Przejdź do treści

Refraktometr

Akcesoria domowego baristy - wagi, tampery, pojemniki itd.
10 5 230 1
  • Kiedyś przyszło mi do głowy, żeby podszkolić się w parzeniu espresso pod matematycznym kątem. Poza odważaniem dozy, mierzeniem ciśnienia w grupie i czasu ekstrakcji można sprawdzać jeszcze m.in. poziom ekstrakcji.

    Poziom ekstrakcji najczęściej jest wyliczany w oparciu o masę dozy, przygotowanego napoju oraz współczynnika TDS (Total Dissolved Solids, ang. całkowita ilość rozpuszczonych cząsteczek). O do pomiaru pierwszych 2 wystarczy waga, o tyle TDS zmierzymy osobnym urządzeniem – refraktometrem. Niestety urządzenia te są względnie drogie, miernik od VST kosztuje 4-6 tys. Są oczywiście także tańsze, jednak cechują się mniejszą precyzją. Tańszym urządzeniem jest DiFluid (500-1000 zł).

    Ostatecznie pomysł porzuciłem, dlatego że wyższa ekstrakcja niekoniecznie może oznaczać lepszy smak, zwłaszcza że to kwestia bardzo indywidualna. Myśląc wyłącznie o zastosowaniu w domu do parzenia espresso umieściłbym go raczej w kategorii Największe pułapki - zbędne akcesoria psują twoje espresso

    Jakie są wasze doświadczenia z pomiarem ekstrakcji? Rozważaliście? A może mieliście okazję używać refraktometrow?

  • Nie miałem nigdy styczności z tym sprzętem, ale zaciekawił mnie wniosek, że wyższa ekstrakcja nie świadczy o lepszym smaku? Czym właściwie skutkuje ta wyższa ekstrakcja i TDS? Nigdy się tym nie interesowałem, zawsze zakładałem, że im więcej tym lepiej.

    Ten tańszy model za 500zł~ to już nie jest jakaś abstrakcyjna cena, ale niestety nie wiem po co taki przyrząd zwykłemu hobbiście, wydaje mi się, że to taki sprzęt do oceny pewnych metod, lub akcesoriów, żeby móc wskazać "laboratoryjnie", czy jednoznacznie dają lepszy efekt, niż podstawowa metoda.

  • DiFluid R1 daje niezbyt miarodajne rezultaty z tego co czytałem i DiFluid R2 to taki jakby znacznie ulepszony następca R1, o ile mnie pamięć nie myli wyniki podaje dużo bliższe VST. Co ciekawe R1 jest jako tako dostępny w sklepach w Polsce, ale R2 już niezbyt.

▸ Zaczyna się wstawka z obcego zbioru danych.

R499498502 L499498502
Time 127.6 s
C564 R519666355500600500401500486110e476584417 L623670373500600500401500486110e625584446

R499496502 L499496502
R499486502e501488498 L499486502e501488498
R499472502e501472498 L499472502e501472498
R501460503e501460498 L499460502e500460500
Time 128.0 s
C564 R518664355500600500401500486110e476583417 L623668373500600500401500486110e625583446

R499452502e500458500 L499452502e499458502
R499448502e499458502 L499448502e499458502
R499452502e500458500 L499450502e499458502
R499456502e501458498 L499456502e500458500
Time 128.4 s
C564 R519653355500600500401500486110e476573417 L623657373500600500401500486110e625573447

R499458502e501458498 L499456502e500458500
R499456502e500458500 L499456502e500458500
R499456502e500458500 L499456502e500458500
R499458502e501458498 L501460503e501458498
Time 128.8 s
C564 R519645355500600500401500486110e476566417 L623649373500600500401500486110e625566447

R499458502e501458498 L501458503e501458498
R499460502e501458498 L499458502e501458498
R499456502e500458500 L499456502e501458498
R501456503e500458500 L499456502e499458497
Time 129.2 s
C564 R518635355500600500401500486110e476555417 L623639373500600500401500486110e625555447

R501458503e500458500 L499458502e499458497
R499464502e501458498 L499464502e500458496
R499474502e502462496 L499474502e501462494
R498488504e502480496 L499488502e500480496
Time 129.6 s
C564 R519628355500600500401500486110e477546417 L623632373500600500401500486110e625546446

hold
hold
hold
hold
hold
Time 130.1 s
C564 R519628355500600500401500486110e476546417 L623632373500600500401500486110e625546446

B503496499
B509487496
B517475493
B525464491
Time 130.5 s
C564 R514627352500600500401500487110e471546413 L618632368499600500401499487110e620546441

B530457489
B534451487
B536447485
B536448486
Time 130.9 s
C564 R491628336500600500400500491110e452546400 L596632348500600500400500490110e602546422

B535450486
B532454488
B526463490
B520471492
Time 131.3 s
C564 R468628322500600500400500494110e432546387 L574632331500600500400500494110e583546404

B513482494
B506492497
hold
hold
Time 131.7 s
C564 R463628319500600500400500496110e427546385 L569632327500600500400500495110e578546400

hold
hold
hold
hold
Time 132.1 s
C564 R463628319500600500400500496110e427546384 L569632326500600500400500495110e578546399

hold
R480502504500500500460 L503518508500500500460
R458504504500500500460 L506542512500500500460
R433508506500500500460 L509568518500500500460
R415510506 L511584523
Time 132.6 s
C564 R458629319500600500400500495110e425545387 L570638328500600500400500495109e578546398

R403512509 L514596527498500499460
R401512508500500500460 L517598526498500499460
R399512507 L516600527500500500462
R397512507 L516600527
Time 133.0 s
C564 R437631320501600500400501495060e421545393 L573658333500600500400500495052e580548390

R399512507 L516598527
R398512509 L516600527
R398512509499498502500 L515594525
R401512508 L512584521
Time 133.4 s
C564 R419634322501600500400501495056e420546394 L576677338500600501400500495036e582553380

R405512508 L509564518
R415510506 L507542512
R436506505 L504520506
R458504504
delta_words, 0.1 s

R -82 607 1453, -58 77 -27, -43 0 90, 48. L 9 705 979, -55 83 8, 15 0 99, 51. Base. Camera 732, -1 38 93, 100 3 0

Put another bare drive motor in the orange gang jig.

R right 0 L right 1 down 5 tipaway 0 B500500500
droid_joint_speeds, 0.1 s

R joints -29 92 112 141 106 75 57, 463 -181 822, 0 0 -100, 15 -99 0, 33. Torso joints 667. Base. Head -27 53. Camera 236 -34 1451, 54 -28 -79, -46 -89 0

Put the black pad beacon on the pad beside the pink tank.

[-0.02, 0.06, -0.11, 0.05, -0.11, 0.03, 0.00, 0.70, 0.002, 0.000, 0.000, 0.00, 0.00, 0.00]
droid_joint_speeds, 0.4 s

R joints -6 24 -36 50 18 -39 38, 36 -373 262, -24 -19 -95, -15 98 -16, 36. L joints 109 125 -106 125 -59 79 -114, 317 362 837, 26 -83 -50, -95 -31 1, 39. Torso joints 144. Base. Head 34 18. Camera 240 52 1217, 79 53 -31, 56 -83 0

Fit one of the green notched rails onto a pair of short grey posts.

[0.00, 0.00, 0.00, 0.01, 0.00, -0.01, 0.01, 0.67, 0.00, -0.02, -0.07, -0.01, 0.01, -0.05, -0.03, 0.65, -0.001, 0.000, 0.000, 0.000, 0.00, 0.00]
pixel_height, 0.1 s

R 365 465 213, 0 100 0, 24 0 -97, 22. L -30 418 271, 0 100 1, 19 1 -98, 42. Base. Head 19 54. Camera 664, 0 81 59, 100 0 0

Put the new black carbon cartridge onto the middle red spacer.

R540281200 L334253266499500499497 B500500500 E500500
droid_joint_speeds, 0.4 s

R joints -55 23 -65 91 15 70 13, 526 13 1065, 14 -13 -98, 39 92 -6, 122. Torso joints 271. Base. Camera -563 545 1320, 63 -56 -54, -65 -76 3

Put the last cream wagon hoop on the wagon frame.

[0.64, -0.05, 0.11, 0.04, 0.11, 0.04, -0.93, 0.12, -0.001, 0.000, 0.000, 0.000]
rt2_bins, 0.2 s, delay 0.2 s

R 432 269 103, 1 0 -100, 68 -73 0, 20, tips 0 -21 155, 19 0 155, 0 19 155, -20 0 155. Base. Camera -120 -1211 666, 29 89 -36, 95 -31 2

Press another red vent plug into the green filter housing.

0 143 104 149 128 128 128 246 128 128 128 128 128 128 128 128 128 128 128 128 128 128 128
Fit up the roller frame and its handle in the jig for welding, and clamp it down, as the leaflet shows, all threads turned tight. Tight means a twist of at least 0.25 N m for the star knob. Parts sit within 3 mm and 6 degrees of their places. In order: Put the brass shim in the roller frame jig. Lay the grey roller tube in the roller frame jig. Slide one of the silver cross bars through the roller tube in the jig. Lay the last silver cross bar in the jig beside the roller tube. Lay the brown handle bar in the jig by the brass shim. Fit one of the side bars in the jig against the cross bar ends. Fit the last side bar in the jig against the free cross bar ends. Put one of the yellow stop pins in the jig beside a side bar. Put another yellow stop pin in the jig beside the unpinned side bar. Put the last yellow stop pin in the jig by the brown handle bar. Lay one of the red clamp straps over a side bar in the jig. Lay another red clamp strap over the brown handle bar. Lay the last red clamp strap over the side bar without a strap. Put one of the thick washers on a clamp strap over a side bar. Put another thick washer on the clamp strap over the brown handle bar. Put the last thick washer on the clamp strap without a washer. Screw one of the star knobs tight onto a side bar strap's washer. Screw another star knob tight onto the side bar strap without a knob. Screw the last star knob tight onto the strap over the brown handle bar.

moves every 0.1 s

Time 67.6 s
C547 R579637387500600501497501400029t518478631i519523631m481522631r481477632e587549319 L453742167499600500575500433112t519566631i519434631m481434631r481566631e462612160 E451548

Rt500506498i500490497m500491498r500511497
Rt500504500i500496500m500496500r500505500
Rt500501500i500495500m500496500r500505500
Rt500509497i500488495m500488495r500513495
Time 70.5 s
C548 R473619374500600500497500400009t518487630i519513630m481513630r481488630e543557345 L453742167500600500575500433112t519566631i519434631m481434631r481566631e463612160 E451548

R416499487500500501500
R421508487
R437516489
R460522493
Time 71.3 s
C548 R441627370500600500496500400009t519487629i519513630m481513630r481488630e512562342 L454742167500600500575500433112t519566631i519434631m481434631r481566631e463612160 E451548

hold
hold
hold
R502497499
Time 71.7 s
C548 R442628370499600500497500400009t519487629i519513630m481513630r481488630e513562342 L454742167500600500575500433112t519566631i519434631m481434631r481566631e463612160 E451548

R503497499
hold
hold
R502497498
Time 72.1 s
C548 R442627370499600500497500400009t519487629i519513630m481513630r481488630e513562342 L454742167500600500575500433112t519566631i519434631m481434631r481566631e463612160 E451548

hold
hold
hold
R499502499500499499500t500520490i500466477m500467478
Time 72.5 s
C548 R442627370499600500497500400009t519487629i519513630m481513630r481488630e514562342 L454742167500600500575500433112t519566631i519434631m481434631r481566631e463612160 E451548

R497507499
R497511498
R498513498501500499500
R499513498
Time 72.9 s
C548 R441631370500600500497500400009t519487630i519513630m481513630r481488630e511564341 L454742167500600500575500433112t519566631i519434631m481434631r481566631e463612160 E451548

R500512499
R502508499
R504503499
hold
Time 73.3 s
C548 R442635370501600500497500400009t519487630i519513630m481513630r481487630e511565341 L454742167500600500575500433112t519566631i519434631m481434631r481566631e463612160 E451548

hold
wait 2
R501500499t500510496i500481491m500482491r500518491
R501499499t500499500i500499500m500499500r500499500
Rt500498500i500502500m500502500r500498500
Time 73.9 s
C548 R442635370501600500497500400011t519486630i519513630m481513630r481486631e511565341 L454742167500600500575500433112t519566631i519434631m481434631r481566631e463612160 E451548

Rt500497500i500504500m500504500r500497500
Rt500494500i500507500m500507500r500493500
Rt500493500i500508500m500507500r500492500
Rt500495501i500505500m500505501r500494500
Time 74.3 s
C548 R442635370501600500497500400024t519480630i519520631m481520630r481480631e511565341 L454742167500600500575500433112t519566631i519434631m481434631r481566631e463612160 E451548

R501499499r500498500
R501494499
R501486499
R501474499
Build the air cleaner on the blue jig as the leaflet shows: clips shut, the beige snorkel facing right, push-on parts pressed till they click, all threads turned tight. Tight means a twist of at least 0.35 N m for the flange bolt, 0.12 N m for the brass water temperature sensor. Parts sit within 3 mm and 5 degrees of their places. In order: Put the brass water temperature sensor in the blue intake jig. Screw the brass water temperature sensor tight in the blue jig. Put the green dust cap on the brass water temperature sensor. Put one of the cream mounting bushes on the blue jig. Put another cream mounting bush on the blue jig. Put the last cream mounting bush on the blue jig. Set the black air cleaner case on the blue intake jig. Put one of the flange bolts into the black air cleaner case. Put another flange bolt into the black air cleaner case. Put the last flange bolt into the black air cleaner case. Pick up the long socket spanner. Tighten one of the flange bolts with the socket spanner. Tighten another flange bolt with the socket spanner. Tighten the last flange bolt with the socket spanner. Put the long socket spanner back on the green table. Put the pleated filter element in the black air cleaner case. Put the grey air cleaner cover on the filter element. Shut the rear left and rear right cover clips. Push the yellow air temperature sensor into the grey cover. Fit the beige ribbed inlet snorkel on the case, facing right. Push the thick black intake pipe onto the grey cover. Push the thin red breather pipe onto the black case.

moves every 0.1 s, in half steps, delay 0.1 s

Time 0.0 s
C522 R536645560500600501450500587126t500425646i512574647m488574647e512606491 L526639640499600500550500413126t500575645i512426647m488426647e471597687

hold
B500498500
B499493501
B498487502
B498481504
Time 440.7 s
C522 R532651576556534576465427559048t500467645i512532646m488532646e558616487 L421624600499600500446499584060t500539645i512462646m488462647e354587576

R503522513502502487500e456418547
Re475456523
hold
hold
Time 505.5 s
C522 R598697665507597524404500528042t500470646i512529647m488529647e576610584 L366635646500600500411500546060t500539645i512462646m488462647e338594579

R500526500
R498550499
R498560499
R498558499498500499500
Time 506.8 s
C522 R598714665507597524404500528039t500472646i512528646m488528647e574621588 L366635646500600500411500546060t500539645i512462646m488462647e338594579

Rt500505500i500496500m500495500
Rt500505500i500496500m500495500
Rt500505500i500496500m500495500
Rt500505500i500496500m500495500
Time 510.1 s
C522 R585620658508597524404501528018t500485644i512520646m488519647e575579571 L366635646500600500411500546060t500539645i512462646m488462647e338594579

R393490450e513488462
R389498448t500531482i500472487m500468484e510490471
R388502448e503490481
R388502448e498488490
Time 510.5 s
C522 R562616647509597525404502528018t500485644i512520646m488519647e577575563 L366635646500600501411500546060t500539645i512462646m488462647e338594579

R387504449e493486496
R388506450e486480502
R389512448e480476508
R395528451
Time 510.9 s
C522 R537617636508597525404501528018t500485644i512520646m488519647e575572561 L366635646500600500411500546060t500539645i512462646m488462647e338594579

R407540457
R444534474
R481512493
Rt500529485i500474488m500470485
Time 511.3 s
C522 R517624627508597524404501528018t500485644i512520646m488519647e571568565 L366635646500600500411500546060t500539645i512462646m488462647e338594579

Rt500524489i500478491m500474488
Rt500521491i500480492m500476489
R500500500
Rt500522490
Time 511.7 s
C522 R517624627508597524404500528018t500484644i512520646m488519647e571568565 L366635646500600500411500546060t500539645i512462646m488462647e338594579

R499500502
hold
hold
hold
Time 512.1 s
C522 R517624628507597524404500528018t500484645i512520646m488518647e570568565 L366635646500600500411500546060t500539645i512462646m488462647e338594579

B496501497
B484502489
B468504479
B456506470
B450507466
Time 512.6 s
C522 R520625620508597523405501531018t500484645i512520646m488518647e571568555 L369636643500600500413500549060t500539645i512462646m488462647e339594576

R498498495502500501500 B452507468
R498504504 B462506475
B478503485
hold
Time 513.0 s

    Bardzo mnie korciło, żeby jeden z nich kupić. Chyba najbardziej powstrzymała mnie ograniczona dostępność R2. Rozmyślając o sprzęcie zacząłem czytać więcej o samej ekstrakcji i TDS. Ciężko mi będzie teraz znaleźć wszystkie linki, ale kojarzę, że niektórzy wprost mówili, że zwiększenie ekstrakcji nie poprawiło smaku, a jedynie go zmieniło. To trochę jak z tym, że twoje espresso nie musi być moim espresso. Jedni wolą gęstsze, inni mniej. Jedni wolą nuty tropikalnych owoców, inni jagód, jeszcze inni szampańskich albo miodowych czy czekoladowych.
    Poziom ekstrakcji wpłynie na pewno na intensywność smaku.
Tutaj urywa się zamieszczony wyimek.